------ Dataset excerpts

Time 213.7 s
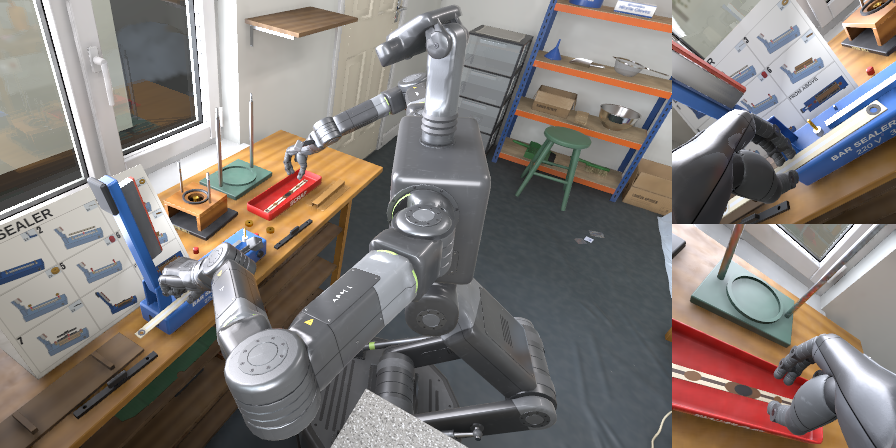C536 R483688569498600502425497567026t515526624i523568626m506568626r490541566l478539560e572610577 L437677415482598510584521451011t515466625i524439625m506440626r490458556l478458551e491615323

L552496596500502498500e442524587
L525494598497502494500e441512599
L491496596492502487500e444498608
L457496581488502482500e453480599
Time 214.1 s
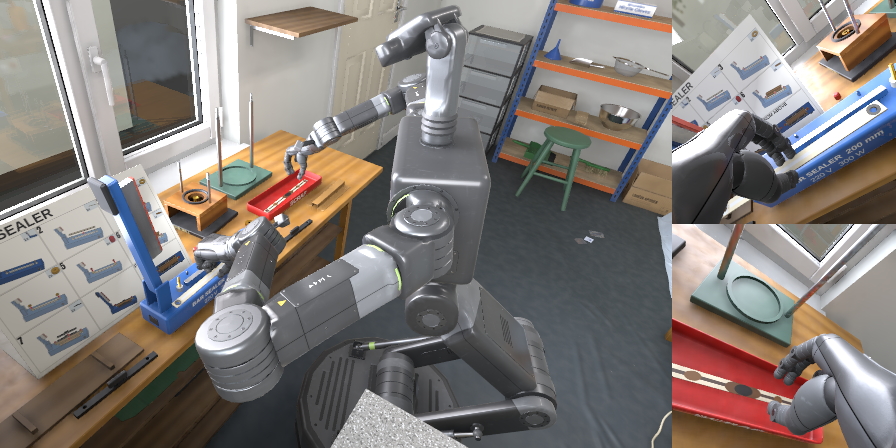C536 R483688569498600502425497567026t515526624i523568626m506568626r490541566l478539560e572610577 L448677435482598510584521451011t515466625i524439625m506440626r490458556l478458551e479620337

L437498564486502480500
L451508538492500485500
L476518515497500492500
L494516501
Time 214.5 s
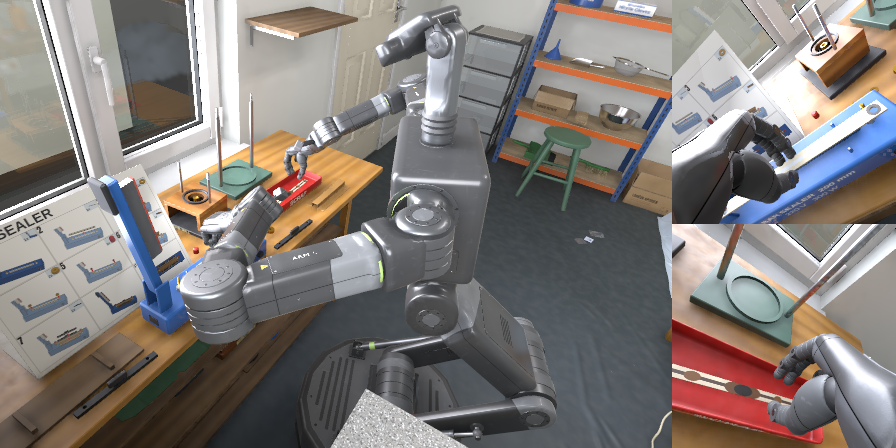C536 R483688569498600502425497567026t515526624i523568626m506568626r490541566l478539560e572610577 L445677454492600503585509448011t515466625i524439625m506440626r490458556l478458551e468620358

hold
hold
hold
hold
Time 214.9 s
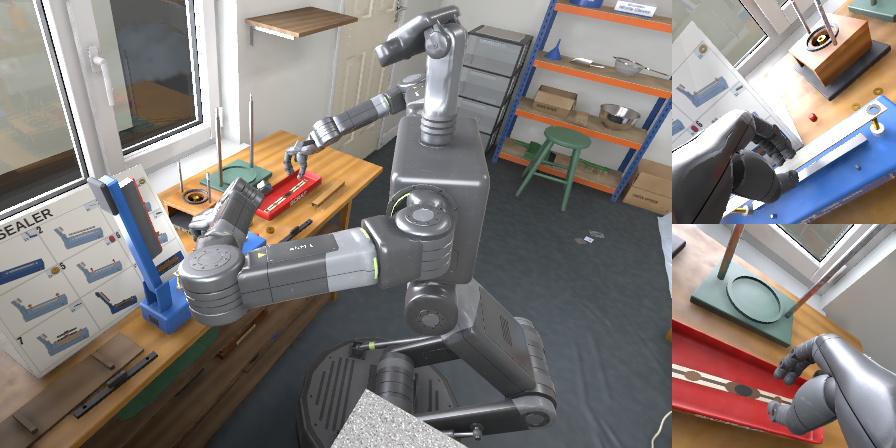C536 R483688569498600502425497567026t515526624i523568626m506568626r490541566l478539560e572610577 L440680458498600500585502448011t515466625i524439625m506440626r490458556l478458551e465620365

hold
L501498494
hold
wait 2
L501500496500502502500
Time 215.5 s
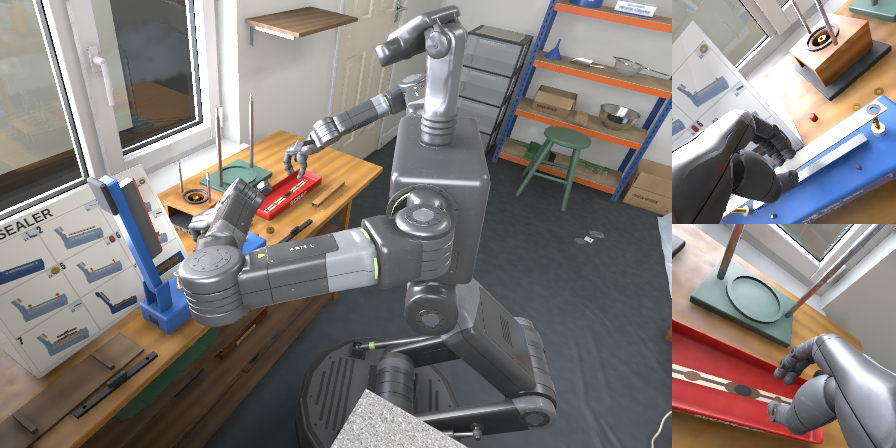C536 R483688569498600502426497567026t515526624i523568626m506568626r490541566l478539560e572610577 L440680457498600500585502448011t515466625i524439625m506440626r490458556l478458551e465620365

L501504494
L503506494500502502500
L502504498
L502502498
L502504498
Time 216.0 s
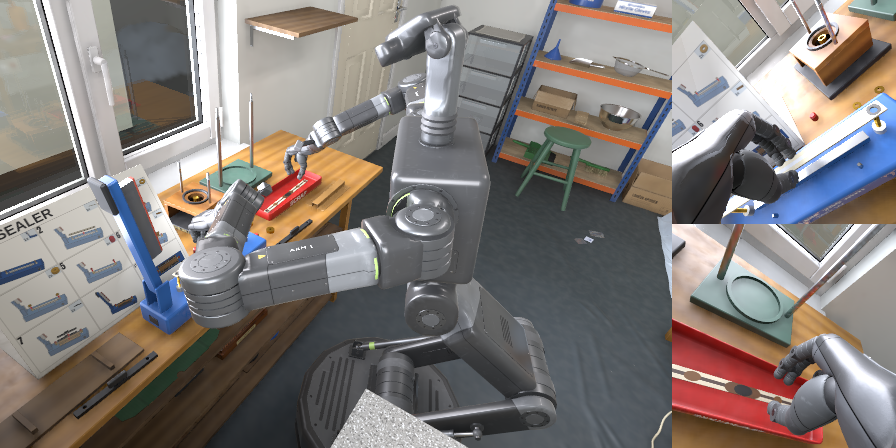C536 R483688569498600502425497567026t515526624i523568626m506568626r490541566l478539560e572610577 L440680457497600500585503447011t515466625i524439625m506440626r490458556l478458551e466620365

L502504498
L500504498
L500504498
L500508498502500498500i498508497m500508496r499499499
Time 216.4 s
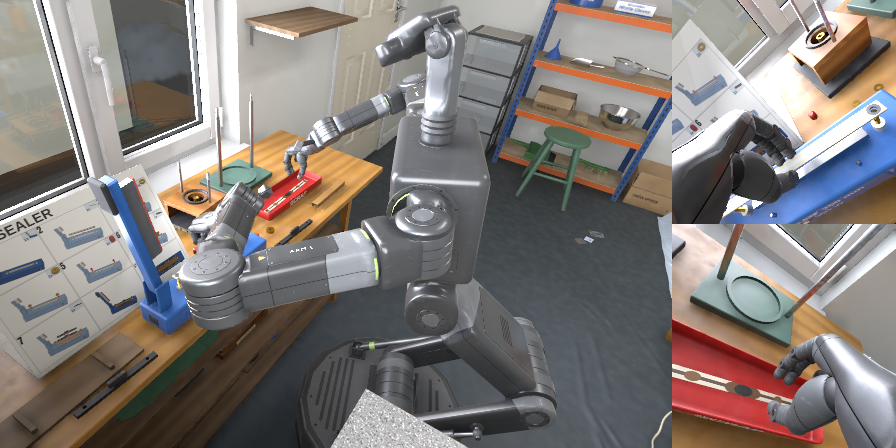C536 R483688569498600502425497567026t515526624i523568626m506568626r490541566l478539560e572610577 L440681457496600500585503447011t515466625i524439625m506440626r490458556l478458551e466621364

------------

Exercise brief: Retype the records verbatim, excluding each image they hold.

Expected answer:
Time 213.7 s
C536 R483688569498600502425497567026t515526624i523568626m506568626r490541566l478539560e572610577 L437677415482598510584521451011t515466625i524439625m506440626r490458556l478458551e491615323

L552496596500502498500e442524587
L525494598497502494500e441512599
L491496596492502487500e444498608
L457496581488502482500e453480599
Time 214.1 s
C536 R483688569498600502425497567026t515526624i523568626m506568626r490541566l478539560e572610577 L448677435482598510584521451011t515466625i524439625m506440626r490458556l478458551e479620337

L437498564486502480500
L451508538492500485500
L476518515497500492500
L494516501
Time 214.5 s
C536 R483688569498600502425497567026t515526624i523568626m506568626r490541566l478539560e572610577 L445677454492600503585509448011t515466625i524439625m506440626r490458556l478458551e468620358

hold
hold
hold
hold
Time 214.9 s
C536 R483688569498600502425497567026t515526624i523568626m506568626r490541566l478539560e572610577 L440680458498600500585502448011t515466625i524439625m506440626r490458556l478458551e465620365

hold
L501498494
hold
wait 2
L501500496500502502500
Time 215.5 s
C536 R483688569498600502426497567026t515526624i523568626m506568626r490541566l478539560e572610577 L440680457498600500585502448011t515466625i524439625m506440626r490458556l478458551e465620365

L501504494
L503506494500502502500
L502504498
L502502498
L502504498
Time 216.0 s
C536 R483688569498600502425497567026t515526624i523568626m506568626r490541566l478539560e572610577 L440680457497600500585503447011t515466625i524439625m506440626r490458556l478458551e466620365

L502504498
L500504498
L500504498
L500508498502500498500i498508497m500508496r499499499
Time 216.4 s
C536 R483688569498600502425497567026t515526624i523568626m506568626r490541566l478539560e572610577 L440681457496600500585503447011t515466625i524439625m506440626r490458556l478458551e466621364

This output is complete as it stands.